The Italian-language news magazine, PANORAMA said that the Governor of the Central Bank of Libya (CBL), Al-Siddiq Al-Kabir, “for many, has been Libya’s de facto sovereign leader.”
In a report, PANORAMA added that Al-Kabir “is the last pillar holding the complex and highly conflictual reality up, which is otherwise doomed to definitive collapse.”
The report said that he was “a point of reference for the International Monetary Fund (IMF), as well as for foreign governments and their compatriots but always remained in the shadows. “
According to the Italian newspaper, he “meets the French delegations, who say they are ready to resume their economic activities in Libya.”
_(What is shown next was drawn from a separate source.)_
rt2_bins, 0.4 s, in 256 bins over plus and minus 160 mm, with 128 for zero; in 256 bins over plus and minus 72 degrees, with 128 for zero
Al-Kabir reportedly views Italy as the one “to tie up the threads between the chambers of commerce, that operate between the two shores of the Mediterranean.”
According to PANORAMA, the Governor “flies to Washington to have lunch with the Heads of the IMF. He holds riverside meetings on the Libyan state budget, and helps to decide public spending priorities for the 2023 financial year.”
Last month, Italian Strategic Expert, Danielle Roventini, said that Al-Kabir, informed Prime Minister Abdel-Hamid Dbaiba, that CBL funds will not be “enough.”
According to the Italian expert, Al-Kabir said that “the current funds now are only enough to pay the salaries of civil servants.”
In press statements to the Libyan economic newspaper Sada, Roventini added that “this is a bad sign indicating the deterioration of the economic situation, which may lead to more social tensions in the country.”
He noted that the Libyan state currently employs more than two-thirds of the working-age population. As well as pointing out that Dbaiba’s government has little legitimacy, and does not control the east or south of the country.